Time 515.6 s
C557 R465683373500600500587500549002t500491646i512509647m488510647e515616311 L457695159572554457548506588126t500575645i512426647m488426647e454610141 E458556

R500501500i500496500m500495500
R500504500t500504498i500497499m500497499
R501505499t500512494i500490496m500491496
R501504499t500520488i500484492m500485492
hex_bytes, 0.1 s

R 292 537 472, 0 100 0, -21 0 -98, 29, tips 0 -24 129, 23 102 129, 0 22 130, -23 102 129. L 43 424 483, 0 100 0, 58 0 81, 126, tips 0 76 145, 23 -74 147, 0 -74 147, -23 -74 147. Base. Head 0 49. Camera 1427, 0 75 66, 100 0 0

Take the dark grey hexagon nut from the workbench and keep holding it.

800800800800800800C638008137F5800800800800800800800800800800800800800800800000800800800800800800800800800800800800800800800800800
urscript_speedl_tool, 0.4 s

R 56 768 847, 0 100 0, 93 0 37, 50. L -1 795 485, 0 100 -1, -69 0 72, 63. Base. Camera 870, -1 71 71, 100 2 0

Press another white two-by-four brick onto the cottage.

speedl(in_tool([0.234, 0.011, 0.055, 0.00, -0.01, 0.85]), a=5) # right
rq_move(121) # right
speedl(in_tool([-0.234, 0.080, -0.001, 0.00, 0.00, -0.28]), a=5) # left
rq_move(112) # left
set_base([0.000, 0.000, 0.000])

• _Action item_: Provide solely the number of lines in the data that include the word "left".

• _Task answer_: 2